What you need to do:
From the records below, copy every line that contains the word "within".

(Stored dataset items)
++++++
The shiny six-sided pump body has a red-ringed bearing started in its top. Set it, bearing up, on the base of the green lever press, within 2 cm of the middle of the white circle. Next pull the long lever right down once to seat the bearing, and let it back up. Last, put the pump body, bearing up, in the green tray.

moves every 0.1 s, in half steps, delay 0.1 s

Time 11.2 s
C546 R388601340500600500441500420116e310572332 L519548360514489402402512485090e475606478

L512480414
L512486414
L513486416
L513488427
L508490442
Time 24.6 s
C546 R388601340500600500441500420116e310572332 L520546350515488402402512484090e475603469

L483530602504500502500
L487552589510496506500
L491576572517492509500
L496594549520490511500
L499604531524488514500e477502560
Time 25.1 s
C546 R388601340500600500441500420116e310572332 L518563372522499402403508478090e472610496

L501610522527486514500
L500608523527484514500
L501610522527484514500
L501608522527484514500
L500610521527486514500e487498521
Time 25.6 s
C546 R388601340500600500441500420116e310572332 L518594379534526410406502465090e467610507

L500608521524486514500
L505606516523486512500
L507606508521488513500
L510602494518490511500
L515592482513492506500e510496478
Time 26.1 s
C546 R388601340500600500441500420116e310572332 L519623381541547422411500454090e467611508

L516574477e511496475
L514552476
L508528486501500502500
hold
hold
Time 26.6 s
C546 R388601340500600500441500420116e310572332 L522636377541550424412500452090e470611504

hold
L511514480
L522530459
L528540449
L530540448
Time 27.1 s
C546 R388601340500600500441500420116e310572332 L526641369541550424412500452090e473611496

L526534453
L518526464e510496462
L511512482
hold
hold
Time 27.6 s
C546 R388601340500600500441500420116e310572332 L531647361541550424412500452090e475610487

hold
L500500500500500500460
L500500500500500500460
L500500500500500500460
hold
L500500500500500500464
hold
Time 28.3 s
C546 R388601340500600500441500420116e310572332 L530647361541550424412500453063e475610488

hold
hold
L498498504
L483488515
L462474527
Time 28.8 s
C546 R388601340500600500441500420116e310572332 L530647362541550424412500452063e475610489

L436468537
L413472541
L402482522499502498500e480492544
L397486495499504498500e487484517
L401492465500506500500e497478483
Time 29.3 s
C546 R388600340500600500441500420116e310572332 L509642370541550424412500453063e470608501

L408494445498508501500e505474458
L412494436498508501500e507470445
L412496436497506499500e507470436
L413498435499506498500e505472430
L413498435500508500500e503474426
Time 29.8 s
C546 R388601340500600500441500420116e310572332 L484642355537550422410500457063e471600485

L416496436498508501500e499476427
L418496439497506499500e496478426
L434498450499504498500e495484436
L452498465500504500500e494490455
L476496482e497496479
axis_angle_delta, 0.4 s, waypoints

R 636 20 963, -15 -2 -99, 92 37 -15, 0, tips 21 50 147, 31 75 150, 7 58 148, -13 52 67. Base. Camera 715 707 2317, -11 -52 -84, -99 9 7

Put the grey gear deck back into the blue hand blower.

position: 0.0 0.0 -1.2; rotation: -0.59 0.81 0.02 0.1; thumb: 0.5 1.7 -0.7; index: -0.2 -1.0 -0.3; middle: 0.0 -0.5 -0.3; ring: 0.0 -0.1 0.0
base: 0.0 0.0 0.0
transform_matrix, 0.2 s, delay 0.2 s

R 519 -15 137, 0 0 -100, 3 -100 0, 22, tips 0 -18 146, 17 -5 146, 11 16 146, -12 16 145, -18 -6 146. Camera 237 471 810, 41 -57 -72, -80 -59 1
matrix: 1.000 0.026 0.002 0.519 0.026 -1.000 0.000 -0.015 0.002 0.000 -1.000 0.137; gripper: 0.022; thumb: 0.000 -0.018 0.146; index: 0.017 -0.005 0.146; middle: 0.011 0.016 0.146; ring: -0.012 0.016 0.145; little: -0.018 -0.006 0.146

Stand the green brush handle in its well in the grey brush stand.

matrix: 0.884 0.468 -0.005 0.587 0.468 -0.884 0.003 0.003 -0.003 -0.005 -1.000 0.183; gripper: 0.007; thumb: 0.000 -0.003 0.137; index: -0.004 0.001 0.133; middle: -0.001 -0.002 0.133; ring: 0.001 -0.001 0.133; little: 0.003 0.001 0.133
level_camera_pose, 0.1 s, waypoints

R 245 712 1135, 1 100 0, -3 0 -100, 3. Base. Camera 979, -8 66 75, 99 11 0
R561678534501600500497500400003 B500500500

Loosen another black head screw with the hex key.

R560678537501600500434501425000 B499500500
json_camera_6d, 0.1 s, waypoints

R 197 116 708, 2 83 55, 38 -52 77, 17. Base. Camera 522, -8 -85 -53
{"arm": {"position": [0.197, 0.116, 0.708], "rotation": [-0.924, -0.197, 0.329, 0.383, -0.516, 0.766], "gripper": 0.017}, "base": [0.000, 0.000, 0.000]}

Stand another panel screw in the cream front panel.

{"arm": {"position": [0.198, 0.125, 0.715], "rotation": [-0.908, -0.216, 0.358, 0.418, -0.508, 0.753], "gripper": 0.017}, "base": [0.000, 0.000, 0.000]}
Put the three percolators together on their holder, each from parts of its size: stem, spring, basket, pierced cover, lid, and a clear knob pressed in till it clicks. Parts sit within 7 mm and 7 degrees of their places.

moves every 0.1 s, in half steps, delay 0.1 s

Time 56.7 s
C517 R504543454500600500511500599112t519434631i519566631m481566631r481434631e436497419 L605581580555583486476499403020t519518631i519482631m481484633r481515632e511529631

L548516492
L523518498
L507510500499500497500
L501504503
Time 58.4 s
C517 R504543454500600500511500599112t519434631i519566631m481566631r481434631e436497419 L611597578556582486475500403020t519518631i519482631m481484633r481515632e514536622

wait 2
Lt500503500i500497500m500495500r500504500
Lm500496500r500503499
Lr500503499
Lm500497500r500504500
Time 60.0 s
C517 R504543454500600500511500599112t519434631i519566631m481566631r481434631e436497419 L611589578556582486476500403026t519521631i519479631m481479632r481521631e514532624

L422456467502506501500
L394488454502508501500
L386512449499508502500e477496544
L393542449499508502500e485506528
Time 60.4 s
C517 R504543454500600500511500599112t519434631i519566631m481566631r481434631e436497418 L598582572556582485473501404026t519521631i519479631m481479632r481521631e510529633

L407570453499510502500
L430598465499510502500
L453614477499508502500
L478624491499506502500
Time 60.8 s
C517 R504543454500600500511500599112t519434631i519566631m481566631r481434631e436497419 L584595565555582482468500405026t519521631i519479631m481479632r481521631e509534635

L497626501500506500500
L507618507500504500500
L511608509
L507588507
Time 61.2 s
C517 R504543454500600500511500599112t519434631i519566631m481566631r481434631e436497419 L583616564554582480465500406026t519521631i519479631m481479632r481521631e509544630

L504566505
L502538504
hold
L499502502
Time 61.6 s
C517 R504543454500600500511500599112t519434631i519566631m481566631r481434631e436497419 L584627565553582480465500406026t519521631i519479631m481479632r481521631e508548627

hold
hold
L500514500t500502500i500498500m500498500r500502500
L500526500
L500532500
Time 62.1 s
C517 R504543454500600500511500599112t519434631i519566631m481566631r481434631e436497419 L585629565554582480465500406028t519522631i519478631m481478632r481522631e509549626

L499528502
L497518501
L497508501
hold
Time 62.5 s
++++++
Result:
The shiny six-sided pump body has a red-ringed bearing started in its top. Set it, bearing up, on the base of the green lever press, within 2 cm of the middle of the white circle. Next pull the long lever right down once to seat the bearing, and let it back up. Last, put the pump body, bearing up, in the green tray.
Put the three percolators together on their holder, each from parts of its size: stem, spring, basket, pierced cover, lid, and a clear knob pressed in till it clicks. Parts sit within 7 mm and 7 degrees of their places.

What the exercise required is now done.